Open erawhctim opened 1 year ago

erawhctim commented 1 year ago

When testing code that has a dependency on one of the API clients/endpoints that connect-kotlin generates, consumers have to rely on mocking frameworks to stub out the generated calls and replace their responses.

This generally works, due to the maturity of mocking frameworks on the JVM, but as an alternative (for projects that don't want to import/use mocking frameworks), buf/the BSR could generate fake API client implementations for testing purposes (similar to how the connect-swift-mocks plugin works).

ln-12 commented 1 year ago

Hey @erawhctim, did you find a suitable approach to mock the dependency yet?

I will probably do it by implementing the methods from the generated client interfaces using my mock data and provide these implementations via dependency injection instead of the actual client implementations. Just wanted to know if you maybe found another approach.

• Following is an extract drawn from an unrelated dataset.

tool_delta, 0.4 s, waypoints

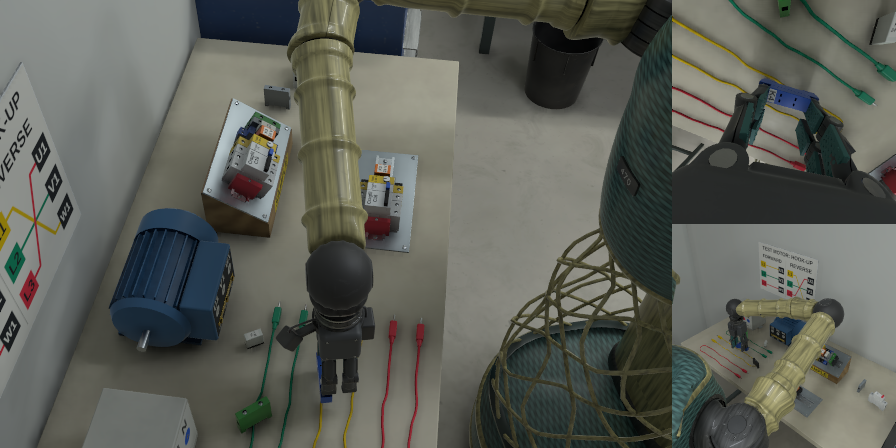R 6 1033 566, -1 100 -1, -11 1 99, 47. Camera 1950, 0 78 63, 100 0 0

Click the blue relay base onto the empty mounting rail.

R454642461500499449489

erawhctim commented 11 months ago

Hey @erawhctim, did you find a suitable approach to mock the dependency yet?

I will probably do it by implementing the methods from the generated client interfaces using my mock data and provide these implementations via dependency injection instead of the actual client implementations. Just wanted to know if you maybe found another approach.

Sorry for the late reply here! Your solution matches ours: we're using overloaded constructors that allow us to supply a mocked instance of the generated client in tests, while injecting the ProtocolClient and manually constructing those client instances instead.